Samedi, les Luxembourgeois Nicool et Napoleon Gold ont retrouvé la scène aux Francofolies d’Esch-sur-Alzette après de longs mois de silence. Réactions à chaud.
Même le concert terminé, elle continue d’agiter ses mains, appuyant chacune de ses phrases d’un mouvement nerveux. Nicool, jeune rappeuse «made in Luxembourg» et promesse couvée par De Läbbel, vient de quitter la scène, mais la tension n’est pas retombée. «Ce concert m’a excitée. J’étais comme une enfant qui attendait Noël !». Le cadeau ? Un set d’une trentaine de minutes offert par les Francofolies, alors qu’elle n’avait pas joué depuis l’été dernier à Neimënster. «Impressionnée» par la scène imposante, elle s’est rassurée en s’accompagnant de deux amis : le DJ BTM, aux scratches bien sentis, et la chanteuse Nadja.
Son live, tout en diversité – «j’aime emmener les gens en voyage, avec des montées et des descentes» – est en tout cas d’une belle maîtrise, malgré quatre titres inédits et un public devant elle toujours assis. «C’est toujours bizarre car ça n’a rien d’habituel, surtout dans le hip-hop, lâche-t-elle. Et on ne sent pas trop les gens derrière leur masque. Mais parfois, on les voit sourire… avec les yeux !» Malgré un dernier single (8002 6002) enregistré avec Dany le Loup, Nicool reste en délicatesse avec la langue française, plus «à l’aise» avec le luxembourgeois dans lequel elle trouve une forme «d’authenticité» et une rythmique à son goût.
Un choix évident, mais pas simple à assumer lors d’un festival qui célèbre la francophonie. «Sur scène, j’ai commencé à parler en luxembourgeois mais je n’ai vu aucune réaction du public. Je me suis dit : « mince, il va falloir passer au français »». Ce qui peut provoquer quelques méprises… «À un moment, j’ai dit un truc du genre : « bougez un peu plus comme ça, vous ferez votre sport de la journée ! » Bref, j’ai dit qu’ils étaient tous gros !», rigole-t-elle.
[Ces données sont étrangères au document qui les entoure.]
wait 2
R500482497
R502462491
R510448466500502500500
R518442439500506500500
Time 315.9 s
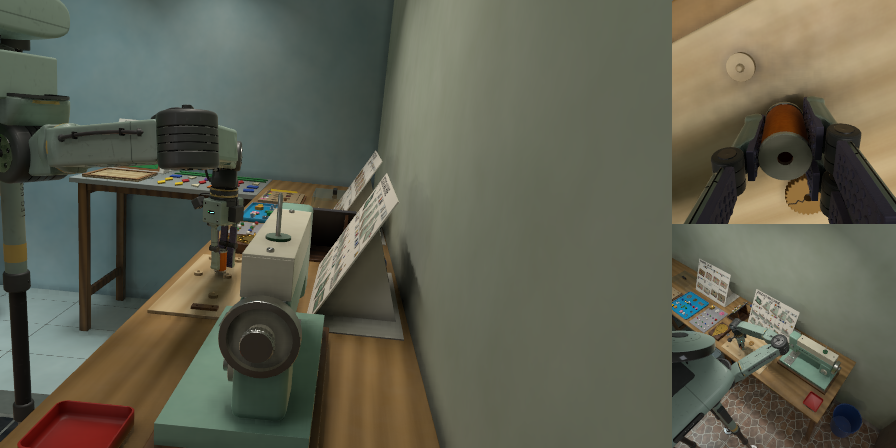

Elle promet toutefois, à la suite de nombreuses demandes, d’ajouter prochainement des sous-titres en français sur ses clips. Au moins là, sa langue ne fourchera pas !
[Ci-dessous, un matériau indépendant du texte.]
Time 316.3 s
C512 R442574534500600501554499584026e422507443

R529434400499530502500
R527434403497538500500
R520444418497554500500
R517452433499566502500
«Même assis, vous êtes tous beaux !»
Dans une musique plus cinématique et laissant parfois le micro à d’autres, comme samedi, Antoine Honorez, alias Napoleon Gold, n’a pas connu d’écart de langage. «Euphorique», il lance même au public : «Même assis, vous êtes tous beaux !» Pourtant, selon ses aveux, il ne voyait que «le haut du crâne de tout le premier rang !» Ce qui ne l’a pas empêché de vivre intensément le moment derrière ses synthétiseurs, un peu à l’écart, ayant laissé toute la place à trois violonistes, un batteur, une violoncelliste et une chanteuse. «J’ai eu envie de marquer le coup, me faire plaisir. Sur scène, quand je les écoute, je suis presque comme un spectateur !»
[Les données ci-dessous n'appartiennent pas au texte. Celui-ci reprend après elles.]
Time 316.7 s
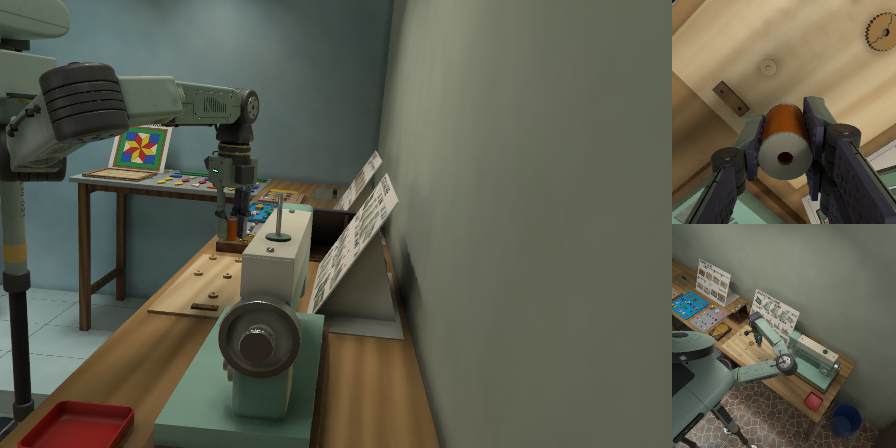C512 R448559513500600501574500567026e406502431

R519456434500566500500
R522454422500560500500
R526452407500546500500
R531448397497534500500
Après un an et demi de «réflexion» et de remises en question, «personnelles comme musicales», lui qui a eu 30 ans durant la pandémie cherche aujourd’hui à se réinventer. «Ça sera toujours moi… mais en différent !». En attendant sa métamorphose, promise pour les prochains jours – de nouvelles chansons seront prêtes début juillet – il avoue avoir pris «beaucoup de plaisir» à renouer avec la scène, qu’il devrait retrouver dans deux semaines à Prague. Une joie, certes, mais aussi des appréhensions : «J’étais comme un débutant ! Je me demandais si j’avais pris tous mes câbles, si mon ordinateur n’allait pas planter…».
L’intensité du live, heureusement, efface tout. Sauf ce public, immobile et lui aussi bloqué dans un certain malaise. «Je prie tous les jours pour que l’on puisse vivre la musique… debout !», conclut Nicool. Rendez-vous à la fête de la Musique pour, espérons-le, un début de réponse.